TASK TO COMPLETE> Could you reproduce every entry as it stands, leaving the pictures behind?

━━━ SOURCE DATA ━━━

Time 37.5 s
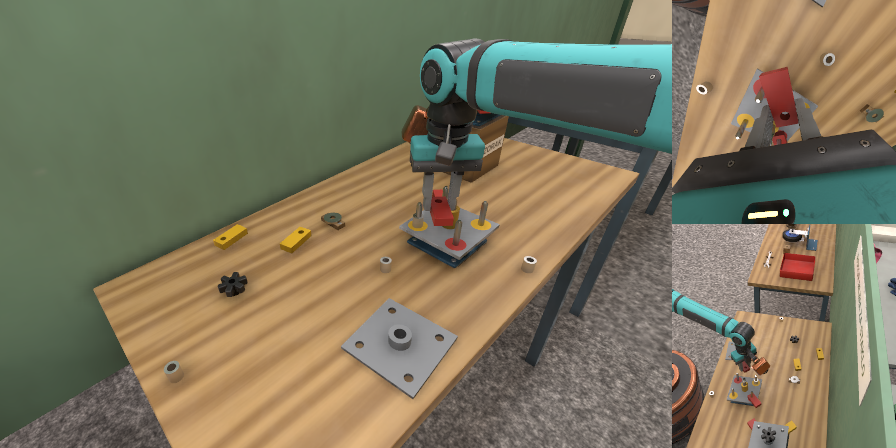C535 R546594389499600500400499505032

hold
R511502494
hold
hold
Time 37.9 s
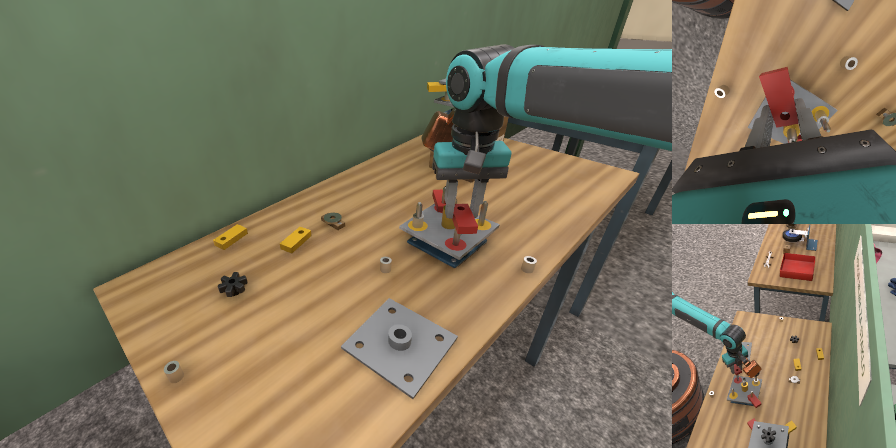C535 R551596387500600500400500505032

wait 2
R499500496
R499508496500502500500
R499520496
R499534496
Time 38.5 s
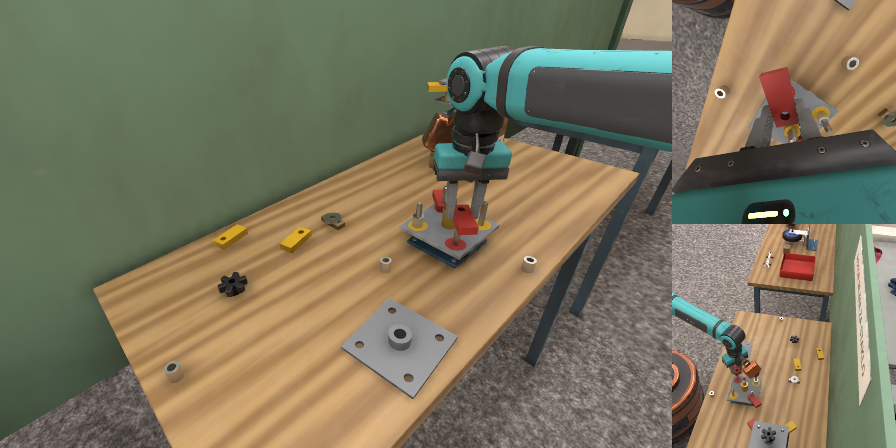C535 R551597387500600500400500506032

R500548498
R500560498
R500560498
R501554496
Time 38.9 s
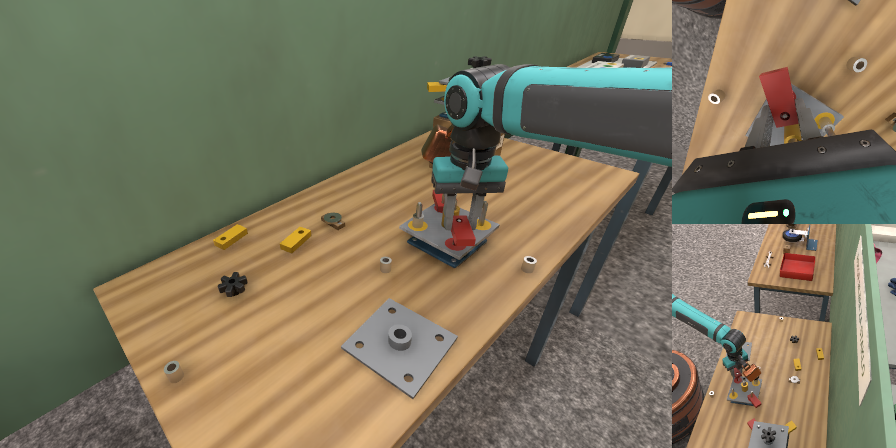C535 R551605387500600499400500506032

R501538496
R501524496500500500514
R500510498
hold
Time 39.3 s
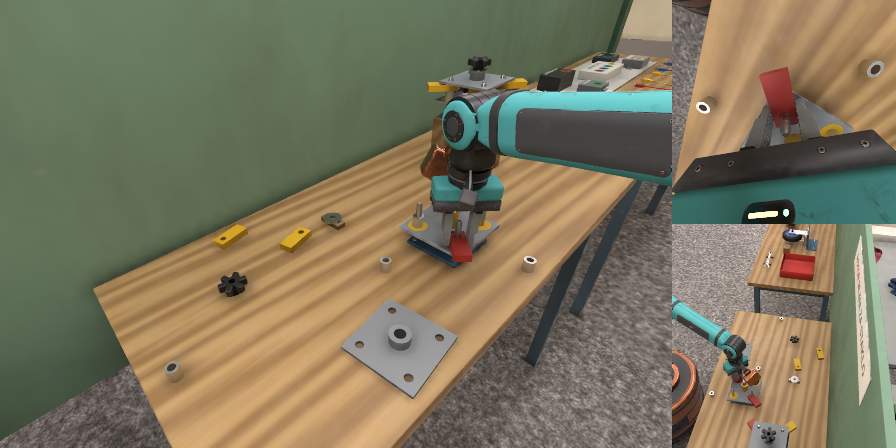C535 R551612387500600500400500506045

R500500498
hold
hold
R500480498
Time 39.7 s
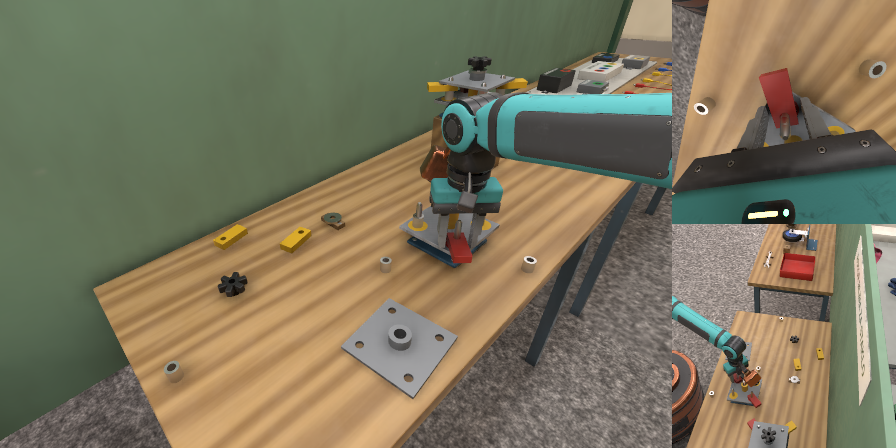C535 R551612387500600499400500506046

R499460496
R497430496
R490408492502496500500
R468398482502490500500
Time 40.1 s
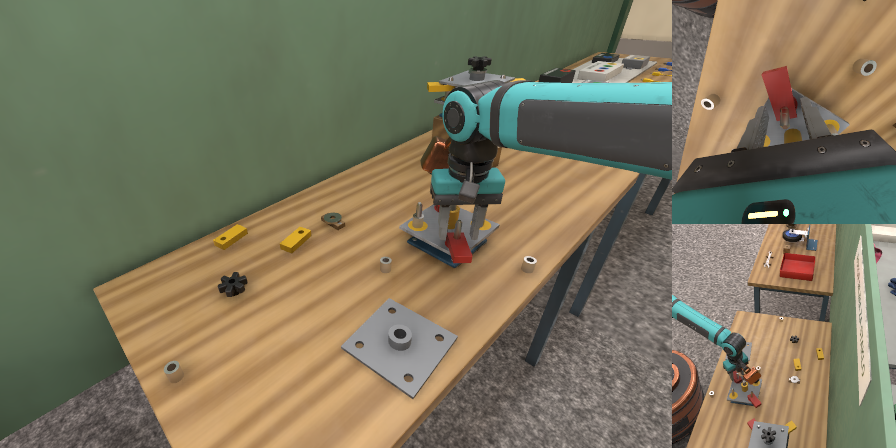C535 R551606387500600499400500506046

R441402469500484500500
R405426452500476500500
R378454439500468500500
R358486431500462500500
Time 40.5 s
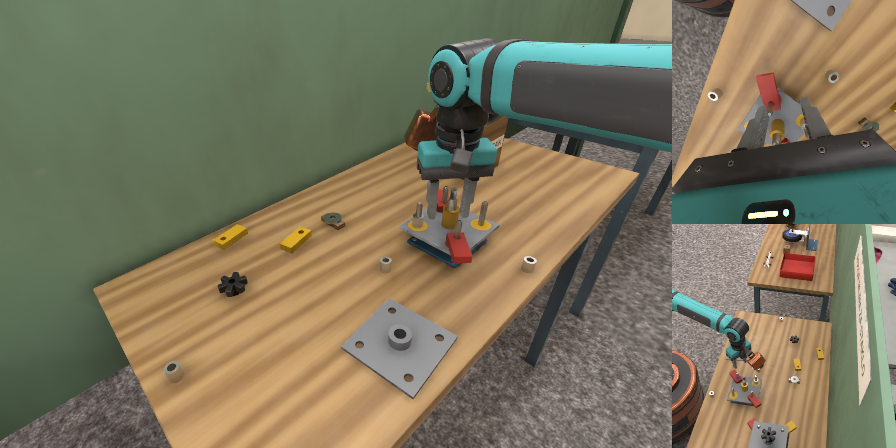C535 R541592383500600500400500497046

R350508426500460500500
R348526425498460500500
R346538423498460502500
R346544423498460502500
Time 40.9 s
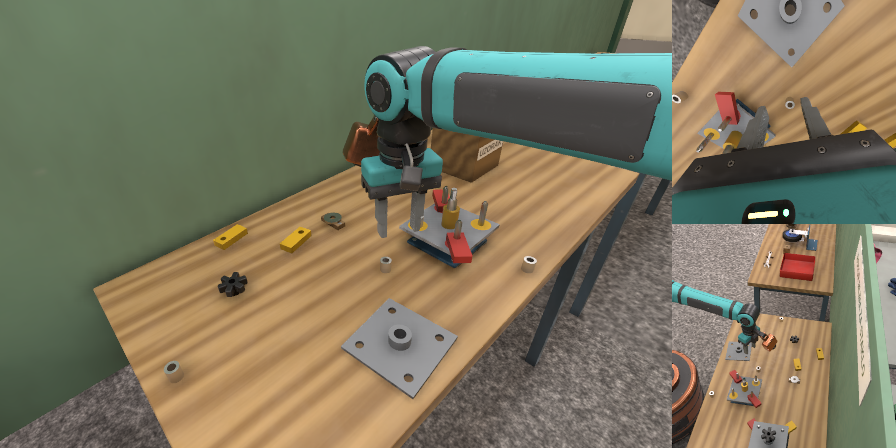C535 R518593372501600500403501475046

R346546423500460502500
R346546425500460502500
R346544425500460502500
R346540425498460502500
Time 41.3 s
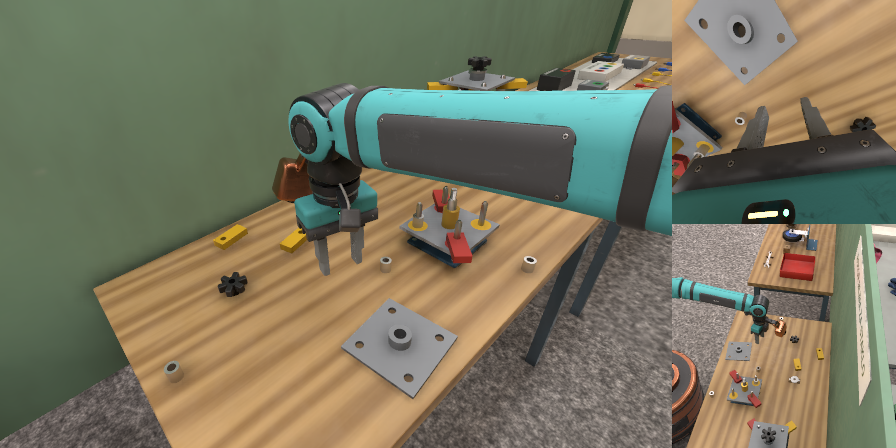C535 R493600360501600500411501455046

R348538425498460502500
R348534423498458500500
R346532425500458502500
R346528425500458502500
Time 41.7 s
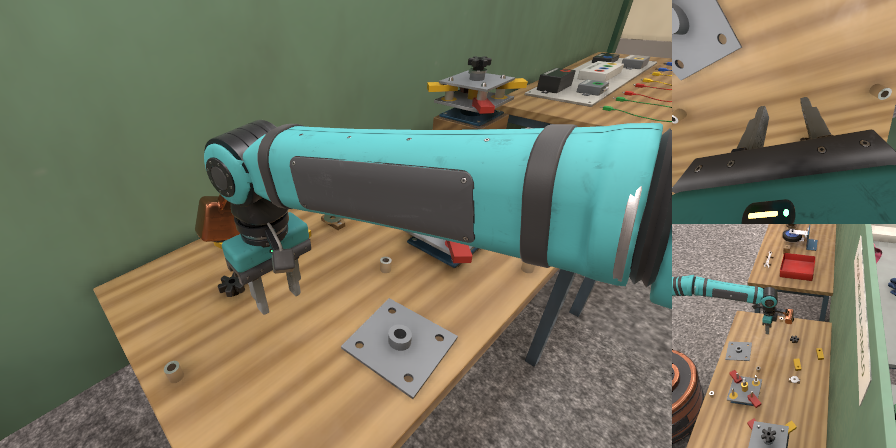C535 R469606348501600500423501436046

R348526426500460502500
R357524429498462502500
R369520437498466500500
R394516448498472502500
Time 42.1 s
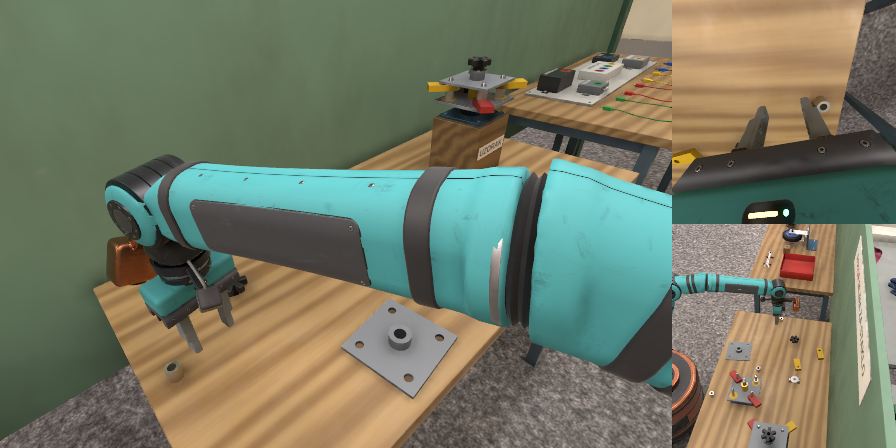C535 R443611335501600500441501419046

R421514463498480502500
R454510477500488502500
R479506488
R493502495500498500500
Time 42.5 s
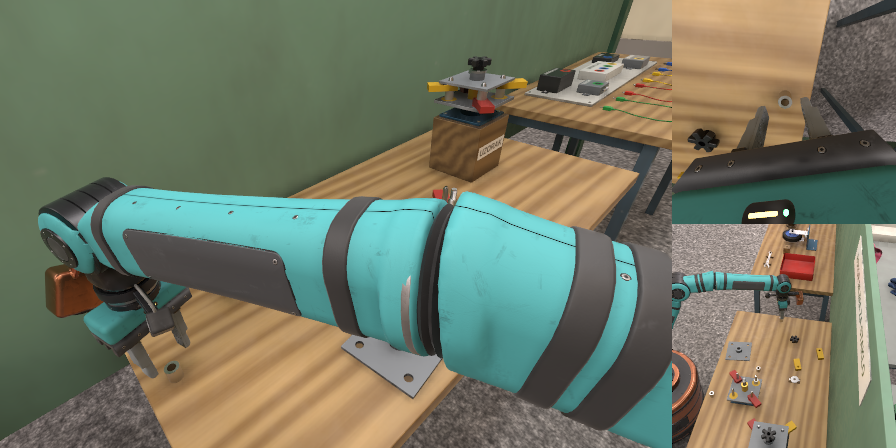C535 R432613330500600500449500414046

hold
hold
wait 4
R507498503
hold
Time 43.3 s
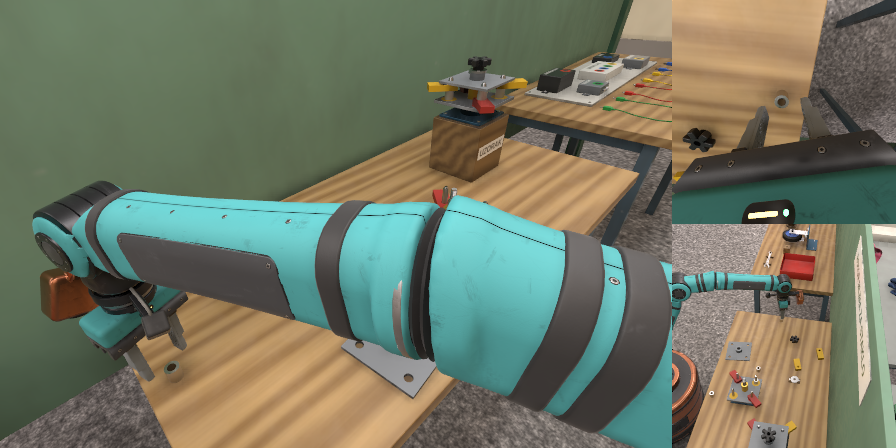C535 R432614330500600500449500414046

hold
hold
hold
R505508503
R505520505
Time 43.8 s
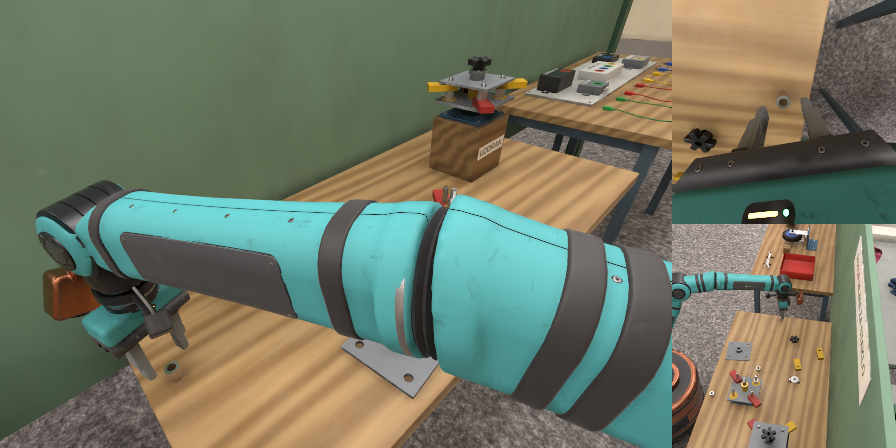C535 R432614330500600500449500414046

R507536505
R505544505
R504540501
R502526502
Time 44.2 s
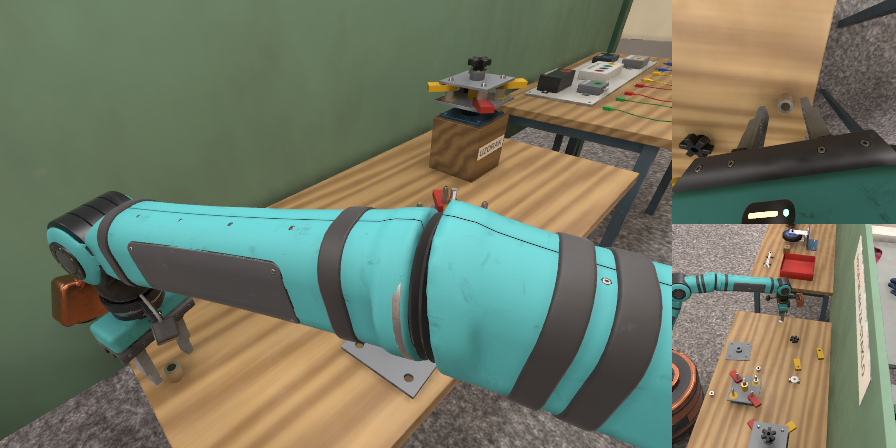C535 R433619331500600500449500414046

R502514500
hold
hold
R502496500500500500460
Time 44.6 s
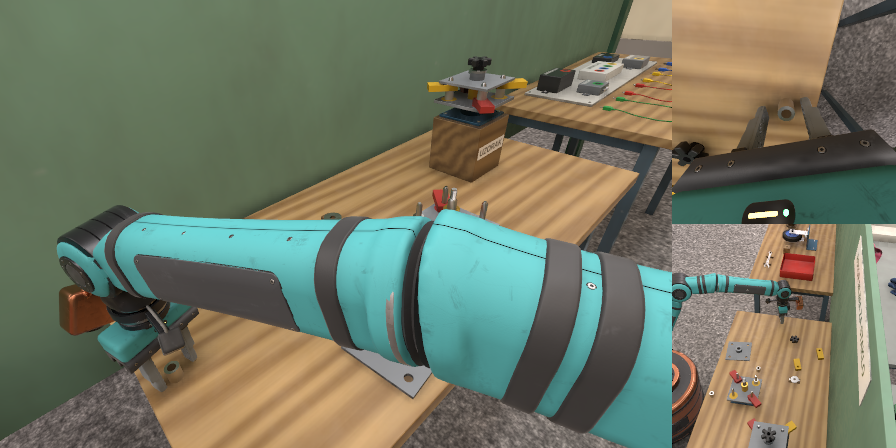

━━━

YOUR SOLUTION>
Time 37.5 s
C535 R546594389499600500400499505032

hold
R511502494
hold
hold
Time 37.9 s
C535 R551596387500600500400500505032

wait 2
R499500496
R499508496500502500500
R499520496
R499534496
Time 38.5 s
C535 R551597387500600500400500506032

R500548498
R500560498
R500560498
R501554496
Time 38.9 s
C535 R551605387500600499400500506032

R501538496
R501524496500500500514
R500510498
hold
Time 39.3 s
C535 R551612387500600500400500506045

R500500498
hold
hold
R500480498
Time 39.7 s
C535 R551612387500600499400500506046

R499460496
R497430496
R490408492502496500500
R468398482502490500500
Time 40.1 s
C535 R551606387500600499400500506046

R441402469500484500500
R405426452500476500500
R378454439500468500500
R358486431500462500500
Time 40.5 s
C535 R541592383500600500400500497046

R350508426500460500500
R348526425498460500500
R346538423498460502500
R346544423498460502500
Time 40.9 s
C535 R518593372501600500403501475046

R346546423500460502500
R346546425500460502500
R346544425500460502500
R346540425498460502500
Time 41.3 s
C535 R493600360501600500411501455046

R348538425498460502500
R348534423498458500500
R346532425500458502500
R346528425500458502500
Time 41.7 s
C535 R469606348501600500423501436046

R348526426500460502500
R357524429498462502500
R369520437498466500500
R394516448498472502500
Time 42.1 s
C535 R443611335501600500441501419046

R421514463498480502500
R454510477500488502500
R479506488
R493502495500498500500
Time 42.5 s
C535 R432613330500600500449500414046

hold
hold
wait 4
R507498503
hold
Time 43.3 s
C535 R432614330500600500449500414046

hold
hold
hold
R505508503
R505520505
Time 43.8 s
C535 R432614330500600500449500414046

R507536505
R505544505
R504540501
R502526502
Time 44.2 s
C535 R433619331500600500449500414046

R502514500
hold
hold
R502496500500500500460
Time 44.6 s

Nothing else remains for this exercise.